Here are some significant developments:

  • The rate of new coronavirus cases continued to decline Monday and Tuesday, as the country’s rolling average of daily infections fell below 90,000 for the first time in more than 100 days. However, the milestone follows a holiday weekend, and holiday weekends have historically produced backlogs in virus case data.

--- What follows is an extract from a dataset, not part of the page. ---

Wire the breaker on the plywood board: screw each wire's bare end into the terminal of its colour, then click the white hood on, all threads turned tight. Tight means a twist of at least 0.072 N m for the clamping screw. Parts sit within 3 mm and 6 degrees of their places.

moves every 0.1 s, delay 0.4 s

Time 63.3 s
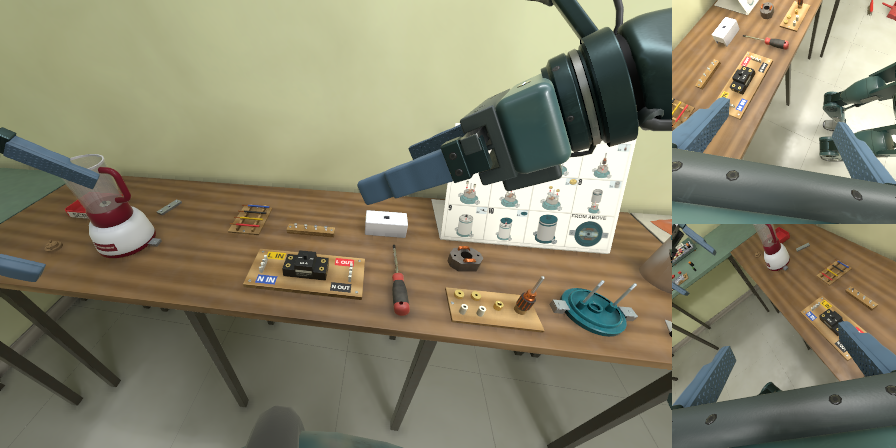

  • The Transportation Security Administration reported back-to-back days of more than 1 million air travelers over Presidents’ Day weekend, rivaling New Year’s travel volume.
  • North Korea tried to hack into the servers of the U.S. drugmaker Pfizer to steal coronavirus vaccine technology, South Korean intelligence officials said.
  • The World Health Organization has approved the AstraZeneca-Oxford University vaccine, opening the way for millions of doses of the inexpensive vaccine to be shipped to lower-income countries as part of an effort backed by the United Nations to stop the pandemic.
  • Nearly a year into the pandemic, Americans are increasingly turning to more extremist beliefs marked by a wholesale distrust in authorities — a historical pattern for pandemics since ancient times.